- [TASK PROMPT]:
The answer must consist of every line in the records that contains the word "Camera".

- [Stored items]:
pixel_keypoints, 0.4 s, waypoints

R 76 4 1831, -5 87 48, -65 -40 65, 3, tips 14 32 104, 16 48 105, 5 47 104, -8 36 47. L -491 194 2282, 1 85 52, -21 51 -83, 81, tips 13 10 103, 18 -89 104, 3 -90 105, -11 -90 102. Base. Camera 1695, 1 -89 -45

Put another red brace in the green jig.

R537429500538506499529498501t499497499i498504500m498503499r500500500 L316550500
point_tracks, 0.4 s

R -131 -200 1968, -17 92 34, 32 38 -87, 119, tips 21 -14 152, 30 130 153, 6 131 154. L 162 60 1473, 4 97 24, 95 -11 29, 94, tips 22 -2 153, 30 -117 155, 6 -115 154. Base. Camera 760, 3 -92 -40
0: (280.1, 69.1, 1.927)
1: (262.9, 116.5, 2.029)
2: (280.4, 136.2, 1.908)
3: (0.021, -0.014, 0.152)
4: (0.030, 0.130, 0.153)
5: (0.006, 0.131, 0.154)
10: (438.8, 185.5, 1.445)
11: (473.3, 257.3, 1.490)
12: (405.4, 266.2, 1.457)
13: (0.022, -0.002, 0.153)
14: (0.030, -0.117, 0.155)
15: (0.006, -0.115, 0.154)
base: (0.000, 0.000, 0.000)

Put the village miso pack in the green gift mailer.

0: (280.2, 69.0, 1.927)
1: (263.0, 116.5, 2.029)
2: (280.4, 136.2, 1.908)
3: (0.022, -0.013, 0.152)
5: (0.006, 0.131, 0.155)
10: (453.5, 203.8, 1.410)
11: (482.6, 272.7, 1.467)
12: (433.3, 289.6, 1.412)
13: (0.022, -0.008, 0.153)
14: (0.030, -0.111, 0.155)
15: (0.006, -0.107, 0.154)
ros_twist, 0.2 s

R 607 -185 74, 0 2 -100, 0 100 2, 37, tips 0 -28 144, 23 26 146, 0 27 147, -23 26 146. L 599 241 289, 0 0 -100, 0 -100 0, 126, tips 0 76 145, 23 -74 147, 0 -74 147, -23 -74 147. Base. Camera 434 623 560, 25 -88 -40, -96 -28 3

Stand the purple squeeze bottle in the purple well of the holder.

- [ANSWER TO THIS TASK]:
R 76 4 1831, -5 87 48, -65 -40 65, 3, tips 14 32 104, 16 48 105, 5 47 104, -8 36 47. L -491 194 2282, 1 85 52, -21 51 -83, 81, tips 13 10 103, 18 -89 104, 3 -90 105, -11 -90 102. Base. Camera 1695, 1 -89 -45
R -131 -200 1968, -17 92 34, 32 38 -87, 119, tips 21 -14 152, 30 130 153, 6 131 154. L 162 60 1473, 4 97 24, 95 -11 29, 94, tips 22 -2 153, 30 -117 155, 6 -115 154. Base. Camera 760, 3 -92 -40
R 607 -185 74, 0 2 -100, 0 100 2, 37, tips 0 -28 144, 23 26 146, 0 27 147, -23 26 146. L 599 241 289, 0 0 -100, 0 -100 0, 126, tips 0 76 145, 23 -74 147, 0 -74 147, -23 -74 147. Base. Camera 434 623 560, 25 -88 -40, -96 -28 3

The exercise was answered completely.